New research has discovered that IBOs – defined as a highly leveraged transaction where one or more institutional investors act together to initiate a buyout deal – result in staff losses and a decrease in overall productivity.
Geoffrey Wood, Professor of International Business at Warwick Business School, said: “Our findings suggest IBOs and their impact on managerial practices do not appear to be an effective mechanism for turning round failing firms. “I would argue, far from the notion they revitalise the acquired organisation and unlock dormant capabilities and value, our research suggests more often than not the opposite occurs. Our core finding shows a significant loss in employment in firms subject to an IBO immediately following the takeover.

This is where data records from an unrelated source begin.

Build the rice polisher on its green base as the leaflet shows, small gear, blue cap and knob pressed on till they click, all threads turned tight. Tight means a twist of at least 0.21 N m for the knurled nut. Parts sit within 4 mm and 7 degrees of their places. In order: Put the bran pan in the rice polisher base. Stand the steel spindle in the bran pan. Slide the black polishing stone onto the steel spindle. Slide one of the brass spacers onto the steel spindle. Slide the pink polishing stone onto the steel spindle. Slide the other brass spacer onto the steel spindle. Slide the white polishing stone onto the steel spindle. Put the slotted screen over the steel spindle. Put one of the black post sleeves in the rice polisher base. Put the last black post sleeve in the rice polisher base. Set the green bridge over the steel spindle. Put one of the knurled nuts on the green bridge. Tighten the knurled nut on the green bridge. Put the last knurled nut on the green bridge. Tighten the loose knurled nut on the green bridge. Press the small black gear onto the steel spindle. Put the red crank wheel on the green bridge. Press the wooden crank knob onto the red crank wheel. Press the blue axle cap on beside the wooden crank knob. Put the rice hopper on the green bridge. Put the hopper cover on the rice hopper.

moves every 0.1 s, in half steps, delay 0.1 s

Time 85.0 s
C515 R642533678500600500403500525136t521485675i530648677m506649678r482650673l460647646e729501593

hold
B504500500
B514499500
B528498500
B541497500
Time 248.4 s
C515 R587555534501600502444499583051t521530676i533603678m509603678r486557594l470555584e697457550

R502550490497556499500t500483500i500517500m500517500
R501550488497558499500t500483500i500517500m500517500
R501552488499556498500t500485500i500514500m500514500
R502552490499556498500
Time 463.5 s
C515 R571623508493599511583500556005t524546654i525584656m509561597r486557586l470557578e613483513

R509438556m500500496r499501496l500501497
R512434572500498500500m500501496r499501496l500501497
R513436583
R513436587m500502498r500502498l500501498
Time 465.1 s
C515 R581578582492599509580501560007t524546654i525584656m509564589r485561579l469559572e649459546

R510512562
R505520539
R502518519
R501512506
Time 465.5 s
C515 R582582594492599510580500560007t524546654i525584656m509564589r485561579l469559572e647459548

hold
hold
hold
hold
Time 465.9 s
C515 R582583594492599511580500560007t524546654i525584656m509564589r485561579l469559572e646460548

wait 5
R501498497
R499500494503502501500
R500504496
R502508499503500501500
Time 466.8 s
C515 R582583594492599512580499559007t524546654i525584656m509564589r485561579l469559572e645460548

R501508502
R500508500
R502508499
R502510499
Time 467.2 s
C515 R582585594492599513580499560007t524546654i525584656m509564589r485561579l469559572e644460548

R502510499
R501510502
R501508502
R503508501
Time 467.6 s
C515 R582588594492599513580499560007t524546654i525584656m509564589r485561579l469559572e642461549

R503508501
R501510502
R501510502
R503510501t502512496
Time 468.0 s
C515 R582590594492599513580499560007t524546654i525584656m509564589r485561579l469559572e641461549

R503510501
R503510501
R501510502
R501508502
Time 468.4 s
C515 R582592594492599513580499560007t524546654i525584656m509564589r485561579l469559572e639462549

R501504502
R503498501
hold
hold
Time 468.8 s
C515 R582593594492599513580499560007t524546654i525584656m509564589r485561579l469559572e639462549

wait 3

What’s more, wages tend to fall well below the market rate. Perhaps this could be partly excused from a business perspective if there was an increase in productivity and profitability, but we found even in that regard there was no evidence to suggest such improvements subsequent to the takeover.”
In the paper The employment consequences of private equity acquisitions: The case of institutional buy outs Professor Wood, Marc Goergen, of Cardiff Business School, and Noel O’Sullivan, of Loughborough University’s School of Business and Economics, examined changes to employee numbers, employee productivity and employee remuneration as well as profitability over an 11-year window for 106 IBOs. They looked at IBOs undertaken in the UK between 1997 and 2006, investigating the monitored firms’ performance and employment and wage figures six years before takeover through to four years afterwards. They compared these organisations, against a group of firms with similar performance and another group from the same industry. The IBO companies’ median employment growth was 11 percent five years before acquisition, falling down to 4.8 per cent the year after the deal.
Figures on salary suggest a similar trend with companies seeing a salary reduction from a mean of £29,460 before the IBO to £28,520 following it. By contrast in that same period industry and sized matched companies saw the mean salary surge from £30,170 to £38,430 while performance matched companies saw their mean salary rise from £30,890 to £33,810. Four years after the IBO the mean salary was at £34,010, while in the control firms it was at £44,210 and £42,860 respectively, suggesting the mean workers’ salary at the IBO companies was as much as £10,000 less.
The research also highlighted productivity, measured in the research by calculating real turnover over employees, was lower for the IBO firms than both industry and size-matched companies and performance-matched companies. Professor Wood commented: “Despite – or because of – pay cuts and job losses, productivity in the sample firms remained significantly lower than in the control firms. “This suggests that any supposed disciplinary benefits from job cuts, either in terms of ejecting the lowest strata of performers or incentivising surviving staff, have not resulted in material gains.
“Indeed, the productivity and profitability of the IBO firms remain lower than for the control firms during the four-year period following the takeover, suggesting that a climate of insecurity in tenure and reward reduces employee productivity and firm profitability.” Report co-author, Professor Goergen, Professor of Finance at Cardiff Business School, argues: “This new study does indeed uncover several negative effects on employment from private equity acquisitions. It is important to note that this is for a particular type of private equity acquisition, ie so called institutional buy-outs (IBOs). While we can’t deny the research revealed a post-IBO drop in employment and wages, the study doesn’t imply that all private equity acquisitions are bad. In truth, the debate on the effects of private equity acquisitions going forward needs to be much more nuanced, with a view to distinguishing between the types of private equity acquisition and the positive and negative impacts they generate.”